Thursday, July 28, 2011

Stupid self-publishing mistakes I have made: ISBNs

I should have either bought a block of ISBNs from Bowker or just used CreateSpace services to get my ISBN. What I did instead was just buy one ISBN from Bowker and now nickel and dimed my way into spending too much for a book that’s sold less than 30 copies so far.
Here’s the problem: I wanted to get my own ISBN so that I could get my book sold at Apple’s iBookstore, which requires an ISBN. So I spent $125 to get the one ISBN I thought I needed instead of spending $250 to get a block of ten, not knowing at the time you’re supposed to have a different ISBN for each format of your book: Kindle, paperback, PDF, audio or EPUB (the Nook, Lulu and Apple iBooks all use the EPUB format).

There was also a little vanity involved: rather than identify my book as self published, which would be the case if Lulu or Amazon’s CreateSpace were the publisher, I wanted to create my own imprint. Part of that reasoning, of course, was that I knew many places would not review self-published books, but let’s face it, I don’t have the time nor money to pretend to be an actual publishing company.

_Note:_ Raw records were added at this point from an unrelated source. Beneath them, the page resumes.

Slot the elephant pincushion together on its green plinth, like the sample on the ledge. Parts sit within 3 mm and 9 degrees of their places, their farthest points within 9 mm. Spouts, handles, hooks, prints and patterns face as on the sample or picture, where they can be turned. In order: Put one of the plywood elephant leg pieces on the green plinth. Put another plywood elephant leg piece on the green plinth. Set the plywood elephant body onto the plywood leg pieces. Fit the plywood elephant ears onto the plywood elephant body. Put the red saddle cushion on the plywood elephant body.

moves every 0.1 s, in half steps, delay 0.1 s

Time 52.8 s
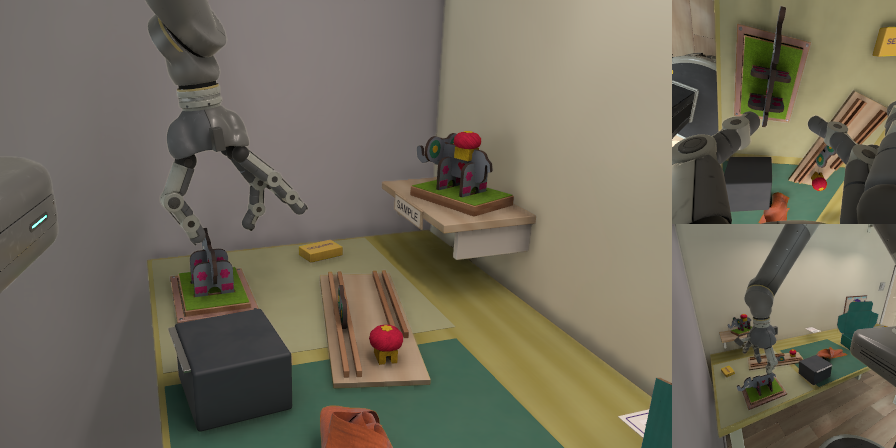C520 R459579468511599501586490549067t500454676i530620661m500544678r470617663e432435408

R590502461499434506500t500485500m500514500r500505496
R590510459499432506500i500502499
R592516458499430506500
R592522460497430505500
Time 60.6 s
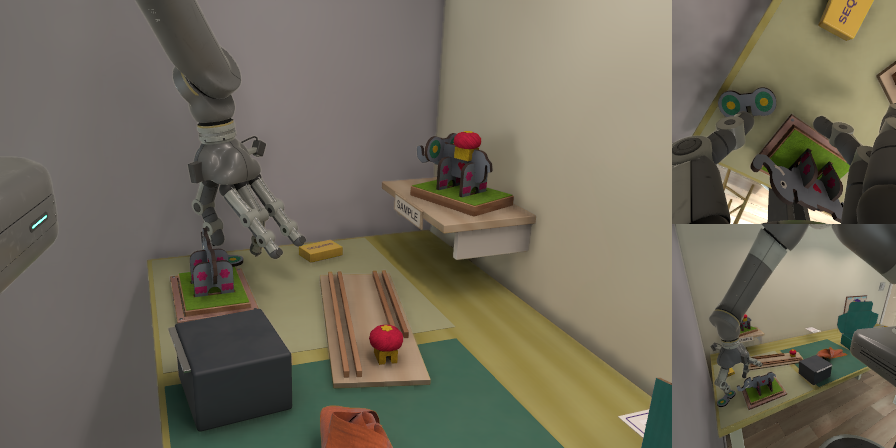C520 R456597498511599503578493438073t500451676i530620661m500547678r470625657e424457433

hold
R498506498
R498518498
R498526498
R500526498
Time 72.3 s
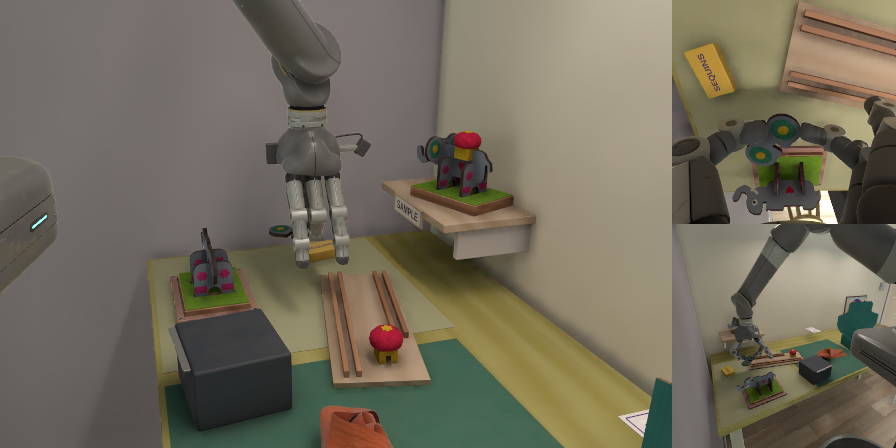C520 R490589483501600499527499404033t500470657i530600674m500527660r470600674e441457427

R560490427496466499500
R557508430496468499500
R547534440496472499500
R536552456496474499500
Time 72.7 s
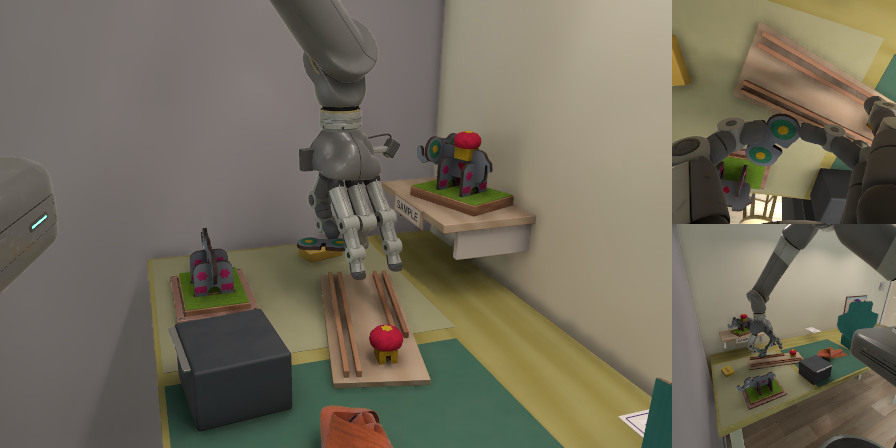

So when it came to publish the paperback through CreateSpace, I chose the option that would register an ISBN with Bowker and list Mallard Mysteries as the publisher. It was pretty cheap, I think something like $10 as opposed to spending another $125 at Bowker for one or $250 for 10.

But then I had the clever idea to also make my books available to libraries, only to find that the Library of Congress won’t issue a catalog control number for self-published books. But CreateSpace will get you a LOC number, but only if you don’t pay the $10 to get an ISBN issued to yourself.

All in all, I would have been better off not buying an ISBN just for Apple’s iBookstore because I haven’t sold a single copy there and I would have been better off just using CreateSpace’s free ISBN listing CreateSpace as the publisher. After all, it’s conceivable some library somewhere, maybe the Denver Public Library because Good Cop, Dead Cop is set in Denver, might have bought the book. And many book clubs won’t consider books for their groups unless the book is theoretically available through their library.